Extremely complex determination of CO2 emissions from international suppliers

With immediate effect German companies that import such materials must determine the emissions of their suppliers that supply materials from the above list. But it is not enough to ask and get some figures.

Rather, the reporting obligations are standardized. European companies must provide their suppliers with extensive Excel lists containing many columns and rows in different colors. Suppliers and business partners in different parts of the world must report emissions in these lists in accordance with a 266-page guideline issued by the EU Commission. This, of course, presents companies with significant communication and practical challenges.

The CBAM (Carbon Border Adjustment Mechanism) represents a kind of tariff on carbon dioxide

In the future, products originating from countries with more lax environmental regulations will incur additional costs when imported into the EU. For example, a German company importing steel from a country where CO2 emissions are less strictly regulated will have to pay extra for it. This serves the EU’s goal of reducing emissions both in Europe and globally.

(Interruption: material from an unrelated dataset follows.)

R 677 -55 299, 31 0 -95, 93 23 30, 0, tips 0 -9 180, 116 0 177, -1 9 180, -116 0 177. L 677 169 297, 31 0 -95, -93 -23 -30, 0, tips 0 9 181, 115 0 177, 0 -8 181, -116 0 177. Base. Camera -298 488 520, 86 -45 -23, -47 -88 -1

However, for companies in the EU, for example in Germany, that import and process steel, this initially means a considerable burden.

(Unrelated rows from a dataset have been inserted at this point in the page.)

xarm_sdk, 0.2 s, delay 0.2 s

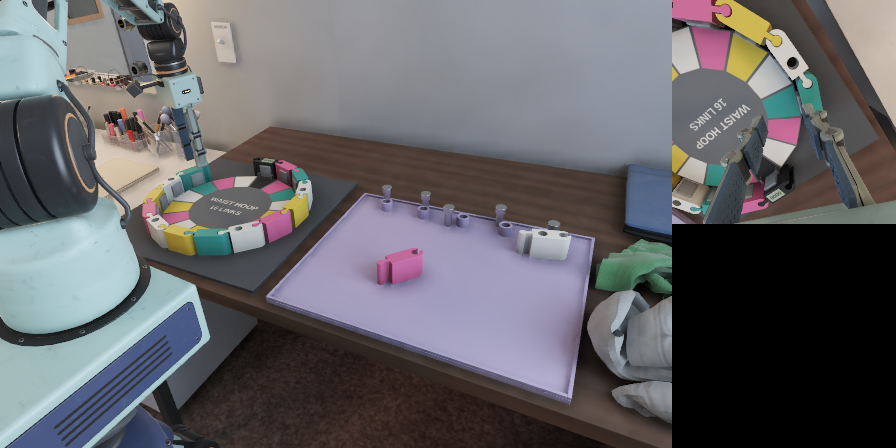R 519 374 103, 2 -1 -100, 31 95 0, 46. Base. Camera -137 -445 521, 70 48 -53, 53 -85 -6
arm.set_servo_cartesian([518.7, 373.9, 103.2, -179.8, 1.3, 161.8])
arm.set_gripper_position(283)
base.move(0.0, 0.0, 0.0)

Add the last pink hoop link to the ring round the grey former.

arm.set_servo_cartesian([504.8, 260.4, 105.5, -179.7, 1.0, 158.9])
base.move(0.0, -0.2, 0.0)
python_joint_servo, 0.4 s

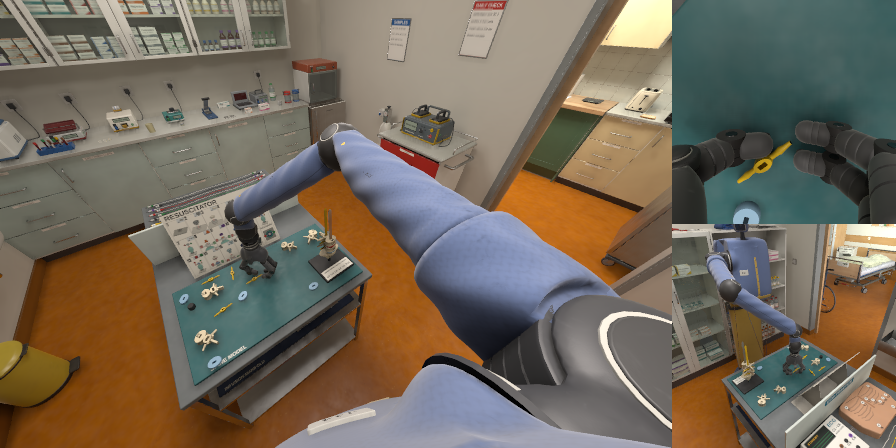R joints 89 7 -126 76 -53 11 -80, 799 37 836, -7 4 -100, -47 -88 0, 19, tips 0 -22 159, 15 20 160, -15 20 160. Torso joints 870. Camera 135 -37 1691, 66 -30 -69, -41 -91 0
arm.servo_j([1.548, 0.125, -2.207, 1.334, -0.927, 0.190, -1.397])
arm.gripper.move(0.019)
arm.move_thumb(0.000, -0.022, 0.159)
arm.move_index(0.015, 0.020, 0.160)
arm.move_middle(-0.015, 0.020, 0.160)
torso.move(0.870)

Of course, this is precisely the starting point for the intended steering effect. Because the goal is of course – similar to the CO2 price – that German industrial companies invest in green technologies such as hydrogen and, whether in factories on European soil or in other countries, thereby produce under much lower CO2 emissions than was previously possible.

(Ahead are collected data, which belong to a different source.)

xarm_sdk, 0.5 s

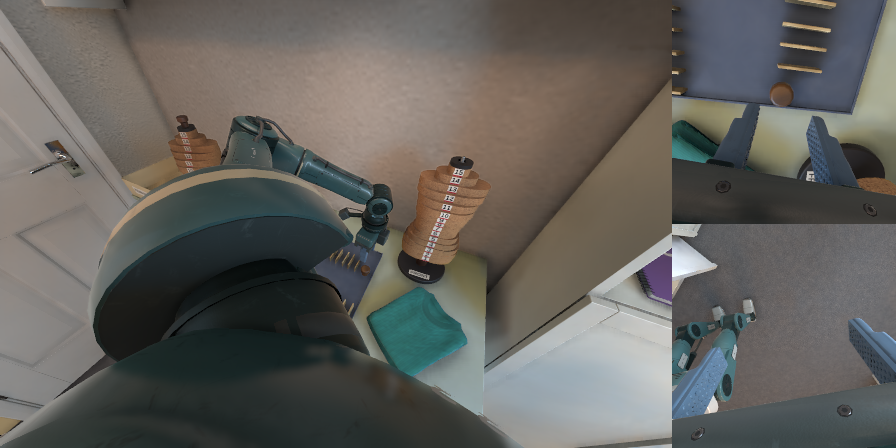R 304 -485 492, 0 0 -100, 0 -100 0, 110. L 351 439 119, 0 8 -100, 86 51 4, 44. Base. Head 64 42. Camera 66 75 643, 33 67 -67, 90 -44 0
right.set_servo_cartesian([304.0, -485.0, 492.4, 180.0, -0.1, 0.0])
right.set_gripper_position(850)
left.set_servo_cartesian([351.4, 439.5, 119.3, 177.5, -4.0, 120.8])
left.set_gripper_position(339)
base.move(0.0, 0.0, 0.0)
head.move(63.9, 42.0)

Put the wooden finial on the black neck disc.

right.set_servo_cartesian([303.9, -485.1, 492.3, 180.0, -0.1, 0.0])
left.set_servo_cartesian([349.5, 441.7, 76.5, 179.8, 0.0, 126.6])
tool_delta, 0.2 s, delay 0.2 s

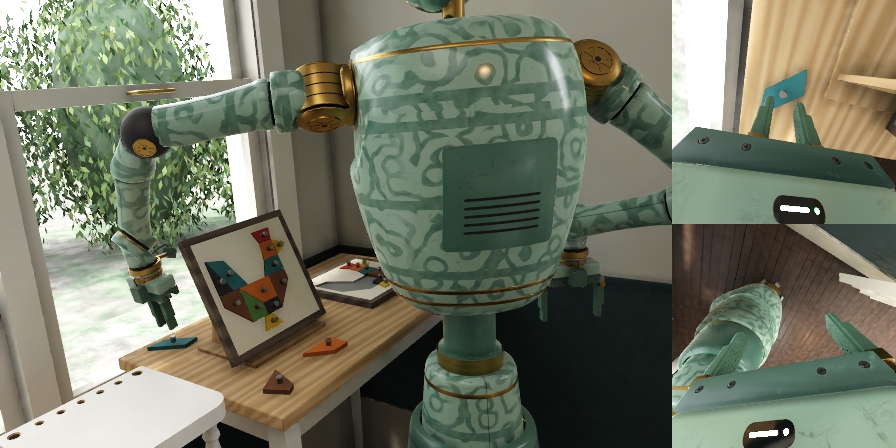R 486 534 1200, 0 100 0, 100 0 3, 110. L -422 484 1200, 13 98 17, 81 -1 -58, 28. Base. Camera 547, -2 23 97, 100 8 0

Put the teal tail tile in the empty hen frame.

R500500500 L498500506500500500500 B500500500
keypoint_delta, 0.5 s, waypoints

A logical effect would be that imports of non-green produced materials will be cheaper at first, as their producers do not have to refinance the high future investments. Therefore, the efforts of industries that produce green should be protected.

This is what this duty is for. Any supplying company that wants to export to the EU and does not want to pay the new levy under CBAM will have to produce green. That is the whole point.

The EU climate duty is closely linked to European emissions trading. Companies must purchase CO2 allowances for greenhouse gas emissions, for which a certain price is set in the EU. This is intended to encourage companies to do more to protect the climate. One problem with this is that European companies may be tempted to source CO2-intensive products from countries without emissions trading, which would merely shift CO2 emissions. CBAM is designed to prevent this by taxing imports of harmful goods from non-European countries.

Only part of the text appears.